Bilim Konseyi Üyesi Prof. Dr. Tevfik Özlü, “Mart ayında salgının yükselme periyodunda tespit edilen günlük 800 yeni olgu ile bugün tespit edilen günlük 800 olgu birebir değil. ‘Neden olay sayılarımız büsbütün düşmeden normalleşiyoruz?’ sorusunun bir karşılığı da burada, aslında” sözlerini kullandı.

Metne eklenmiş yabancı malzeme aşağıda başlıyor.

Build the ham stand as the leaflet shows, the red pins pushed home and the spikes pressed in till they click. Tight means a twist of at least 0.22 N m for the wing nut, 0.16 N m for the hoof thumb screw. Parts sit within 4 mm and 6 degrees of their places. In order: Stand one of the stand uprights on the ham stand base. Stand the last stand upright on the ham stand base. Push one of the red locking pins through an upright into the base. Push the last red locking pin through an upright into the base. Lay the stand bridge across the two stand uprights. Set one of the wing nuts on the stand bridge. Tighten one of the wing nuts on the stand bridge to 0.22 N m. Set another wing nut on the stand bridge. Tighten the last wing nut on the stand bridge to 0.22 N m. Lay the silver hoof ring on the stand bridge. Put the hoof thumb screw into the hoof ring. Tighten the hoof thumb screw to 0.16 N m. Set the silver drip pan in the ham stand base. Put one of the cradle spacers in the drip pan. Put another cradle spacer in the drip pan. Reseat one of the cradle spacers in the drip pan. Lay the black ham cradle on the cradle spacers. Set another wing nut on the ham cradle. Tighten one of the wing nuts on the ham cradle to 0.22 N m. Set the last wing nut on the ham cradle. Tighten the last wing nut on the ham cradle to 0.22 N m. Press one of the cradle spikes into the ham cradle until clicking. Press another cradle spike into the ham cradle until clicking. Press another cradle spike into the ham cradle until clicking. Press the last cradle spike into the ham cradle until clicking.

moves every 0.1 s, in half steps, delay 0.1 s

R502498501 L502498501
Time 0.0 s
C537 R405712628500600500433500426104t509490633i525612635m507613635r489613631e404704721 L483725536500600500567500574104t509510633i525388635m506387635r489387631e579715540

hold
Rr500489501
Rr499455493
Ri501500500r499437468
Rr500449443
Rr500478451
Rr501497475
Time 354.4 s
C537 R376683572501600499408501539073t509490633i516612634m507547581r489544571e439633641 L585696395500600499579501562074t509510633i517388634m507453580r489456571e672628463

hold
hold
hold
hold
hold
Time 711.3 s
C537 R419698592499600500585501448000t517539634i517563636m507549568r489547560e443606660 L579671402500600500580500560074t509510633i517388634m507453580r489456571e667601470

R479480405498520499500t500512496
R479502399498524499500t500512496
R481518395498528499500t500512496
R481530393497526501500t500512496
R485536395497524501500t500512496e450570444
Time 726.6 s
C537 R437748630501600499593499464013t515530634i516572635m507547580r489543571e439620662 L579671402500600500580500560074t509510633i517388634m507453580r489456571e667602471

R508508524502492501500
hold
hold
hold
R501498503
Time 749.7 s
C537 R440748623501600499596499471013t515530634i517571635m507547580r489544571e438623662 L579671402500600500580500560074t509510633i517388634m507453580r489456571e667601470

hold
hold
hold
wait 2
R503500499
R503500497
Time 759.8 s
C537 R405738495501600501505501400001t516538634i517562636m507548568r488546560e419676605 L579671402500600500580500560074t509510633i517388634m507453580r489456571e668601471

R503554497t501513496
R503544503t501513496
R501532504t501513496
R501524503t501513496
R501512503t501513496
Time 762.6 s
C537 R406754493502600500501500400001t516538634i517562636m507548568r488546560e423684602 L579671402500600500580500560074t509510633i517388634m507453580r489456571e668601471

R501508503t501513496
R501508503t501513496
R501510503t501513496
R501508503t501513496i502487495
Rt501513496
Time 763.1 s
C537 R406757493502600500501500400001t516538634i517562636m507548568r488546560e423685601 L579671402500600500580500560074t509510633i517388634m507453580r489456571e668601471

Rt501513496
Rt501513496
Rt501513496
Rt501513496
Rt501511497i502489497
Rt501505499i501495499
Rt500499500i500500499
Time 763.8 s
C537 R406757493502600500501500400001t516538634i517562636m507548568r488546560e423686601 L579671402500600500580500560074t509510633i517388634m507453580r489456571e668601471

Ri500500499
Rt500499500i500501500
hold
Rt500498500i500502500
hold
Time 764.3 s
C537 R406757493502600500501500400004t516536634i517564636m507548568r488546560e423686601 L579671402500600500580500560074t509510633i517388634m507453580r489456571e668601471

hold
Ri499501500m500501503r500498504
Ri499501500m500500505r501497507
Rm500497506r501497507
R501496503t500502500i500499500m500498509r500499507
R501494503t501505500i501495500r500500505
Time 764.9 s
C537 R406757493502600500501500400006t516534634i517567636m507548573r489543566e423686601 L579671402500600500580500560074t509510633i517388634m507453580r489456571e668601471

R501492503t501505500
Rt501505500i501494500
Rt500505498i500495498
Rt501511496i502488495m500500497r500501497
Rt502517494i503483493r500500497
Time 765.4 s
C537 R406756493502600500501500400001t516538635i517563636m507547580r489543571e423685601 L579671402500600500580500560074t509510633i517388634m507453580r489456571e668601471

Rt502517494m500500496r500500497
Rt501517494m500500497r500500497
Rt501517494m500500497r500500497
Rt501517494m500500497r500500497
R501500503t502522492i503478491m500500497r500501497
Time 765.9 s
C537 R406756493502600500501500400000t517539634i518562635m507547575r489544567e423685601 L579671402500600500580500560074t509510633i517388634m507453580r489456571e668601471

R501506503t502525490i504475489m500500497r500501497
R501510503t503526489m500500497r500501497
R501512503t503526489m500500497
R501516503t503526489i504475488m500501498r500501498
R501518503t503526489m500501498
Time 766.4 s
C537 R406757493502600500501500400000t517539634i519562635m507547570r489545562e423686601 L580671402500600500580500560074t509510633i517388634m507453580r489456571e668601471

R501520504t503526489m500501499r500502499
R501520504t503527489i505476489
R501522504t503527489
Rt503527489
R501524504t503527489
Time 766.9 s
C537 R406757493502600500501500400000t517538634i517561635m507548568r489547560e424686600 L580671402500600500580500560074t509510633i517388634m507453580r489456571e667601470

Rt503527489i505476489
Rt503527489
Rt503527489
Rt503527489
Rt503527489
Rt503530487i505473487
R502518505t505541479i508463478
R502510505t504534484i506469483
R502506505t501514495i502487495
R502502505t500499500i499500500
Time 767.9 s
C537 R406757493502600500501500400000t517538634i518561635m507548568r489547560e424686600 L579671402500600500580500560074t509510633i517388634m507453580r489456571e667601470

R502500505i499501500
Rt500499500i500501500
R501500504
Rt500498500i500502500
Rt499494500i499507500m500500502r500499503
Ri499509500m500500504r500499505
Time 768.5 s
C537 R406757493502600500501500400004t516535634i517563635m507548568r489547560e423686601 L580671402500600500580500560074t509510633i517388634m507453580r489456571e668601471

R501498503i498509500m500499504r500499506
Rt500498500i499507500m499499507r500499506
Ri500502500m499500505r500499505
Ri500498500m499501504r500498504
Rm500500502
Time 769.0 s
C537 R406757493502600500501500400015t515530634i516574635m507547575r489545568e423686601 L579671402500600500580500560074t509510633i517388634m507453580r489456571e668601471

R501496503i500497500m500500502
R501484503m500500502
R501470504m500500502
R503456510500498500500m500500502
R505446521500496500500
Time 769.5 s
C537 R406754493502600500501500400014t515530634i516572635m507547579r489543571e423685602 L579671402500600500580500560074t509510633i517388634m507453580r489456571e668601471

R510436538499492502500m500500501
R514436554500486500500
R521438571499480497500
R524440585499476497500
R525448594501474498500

Bilim Şurası Üyesi Prof. Dr. Tevfik Özlü, toplumsal medya hesabından açıklamalarda bulundu. Olağanlaşma sürecine değinen Özlü, hasta olan olaylarda görülen koronavirüsün niteliğinin değiştiğini vurgulayarak şu tabirleri kullandı;
*Salgının başlarında yalnızca semptomu olan şahıslara test yapıyorduk. Hasebiyle müspet olan günlük olay sayılarımızın tamamı hasta idi. Bunların %23’ünün hastaneye yatırılarak tedavisi gerekiyordu. Meğer artık test yapılan bireylerin %96’sı asemptomatik bireyler ve olumlu olanların yalnızca %2,3’ünü hastanede tedavi ediyoruz.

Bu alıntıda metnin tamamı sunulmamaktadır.